概要
セキュリティ研究者が、MetaのConversions API Gatewayに2つの重大なクロスサイトスクリプティング(XSS)脆弱性を発見しました。これらの脆弱性を悪用すると、ユーザーの操作なしにFacebookアカウントを乗っ取ることが可能になります。この問題はfacebook.comおよびmeta.comを含むMeta所有ドメインだけでなく、オープンソースのゲートウェイインフラを導入している1億以上の第三者展開にも影響を及ぼす可能性があります。
Conversions API Gatewayとは
Meta Conversions API Gatewayは、企業がWebイベントや顧客インタラクションデータをMetaの広告プラットフォームに直接送信できるようにするサーバーサイドソリューションです。従来のブラウザベースのトラッキング方法とは異なり、サーバーレベルで動作することでCookieの制限や広告ブロッカーを回避します。このゲートウェイは、コンバージョン追跡をサポートするために重要なJavaScriptファイルであるcapig-events.jsを配信しており、このスクリプトはMetaプロパティや数千の第三者ウェブサイトで自動的に実行されます。
発見された脆弱性の詳細
クライアントサイドXSS(CVE-2024-XXXXX):不適切なオリジン検証
最初の脆弱性は、クライアントサイドのcapig-events.jsスクリプト内の不適切なpostMessageオリジン検証に存在します。ページにオープナーウィンドウがある場合、スクリプトはIWL_BOOTSTRAPというラベルの構成メッセージをリッスンします。メッセージソースを許可リストと照合して検証する代わりに、コードはevent: origin値を盲目的に信頼し、後で使用するために保存します。この信頼されたオリジンは、その後、攻撃者が制御するドメインから別のJavaScriptファイル(iwl.js)を動的にロードするために使用されます。
MetaのContent Security Policy(CSP)およびCross-Origin-Opener-Policy(COOP)が保護を提供しているように見えますが、研究者は複数のバイパス手法を発見しました。
/help/ディレクトリ下のログインしていないMetaページでは、CSPポリシーが緩和され、第三者の分析ドメインが許可されます。- FacebookのAndroid WebView環境では、
window.nameの再利用とiframeハイジャックを組み合わせて悪意のあるpostMessageを配信することに成功しました。

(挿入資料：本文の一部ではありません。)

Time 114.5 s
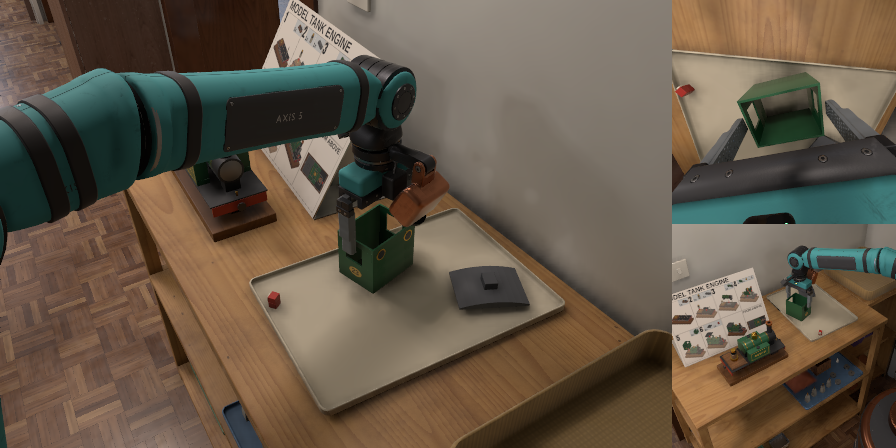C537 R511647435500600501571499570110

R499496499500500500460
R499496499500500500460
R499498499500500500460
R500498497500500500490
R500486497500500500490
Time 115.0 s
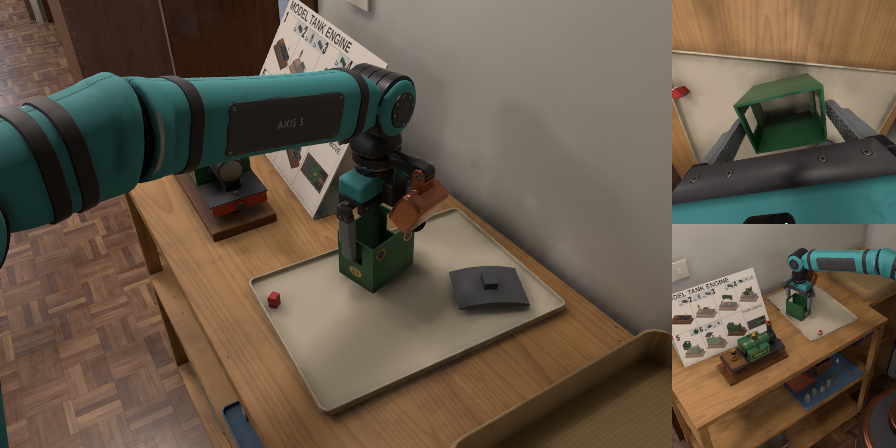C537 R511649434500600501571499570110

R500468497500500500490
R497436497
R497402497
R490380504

この多段階攻撃チェーンにより、最終的にmeta.comのコンテキスト内で任意のJavaScript実行が可能となり、攻撃者はCSRFトークンを盗み、電子メールアドレスの変更や完全なアカウント乗っ取りを含む特権操作を実行できます。この脆弱性のCVSSスコアは8.5(高)と評価されています。

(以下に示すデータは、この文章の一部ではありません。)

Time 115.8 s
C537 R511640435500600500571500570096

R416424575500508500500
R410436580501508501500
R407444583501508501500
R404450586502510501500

保存型XSS(CVE-2024-YYYYY):安全でない文字列連結
2番目のより深刻な脆弱性は、ゲートウェイのバックエンドコードに存在します。企業がMetaのIWL(Intelligent Web Logging)構成ツールを通じてイベントマッチングルールを作成する際、バックエンドはユーザーが提供した値を適切なサニタイズやエスケープなしで連結することで、capig-events.jsの一部を生成します。
公開されているソースコードの分析により、Javaファイル内でJSONキーがJavaScript出力に直接連結されていることが判明しました。攻撃者は引用符や閉じ括弧などの文字を挿入することで、文字列コンテキストをエスケープし、任意のJavaScriptコードをcapig-events.jsファイルに直接挿入できます。この保存型XSS脆弱性は、個々のユーザーをだます必要がないため、特に壊滅的です。
一度注入されると、悪意のあるペイロードは、Metaドメインおよび認証されたFacebookセッション全体で侵害されたスクリプトをロードするすべての訪問者に対して自動的に実行されます。この脆弱性はオープンソース技術であるため、Metaのインフラストラクチャを超えて、世界中で1億回以上展開されている第三者のドメインにも同じ保存型XSSの弱点が継承されています。このサプライチェーンの脆弱性により、攻撃者は数時間以内に数え切れないほどのウェブサイトで何百万ものユーザーを静かに侵害する可能性があります。この脆弱性のCVSSスコアは9.8(緊急)と評価されています。
影響と教訓
これらの脆弱性は、分析インフラストラクチャが、製品、ドメイン、顧客間で共有され、信頼されたJavaScriptとして機能する場合、低リスクのコードとして扱えないという根本的なセキュリティ原則を浮き彫りにしています。このようなシステムにおけるわずかな信頼境界の失敗が、プラットフォーム全体に及ぶセキュリティ上の大惨事につながる可能性があります。
最新のウェブプラットフォームでは、厳格なオリジン検証、防御的なCSP設計、および安全なコード生成プラクティスの重要性が強調されています。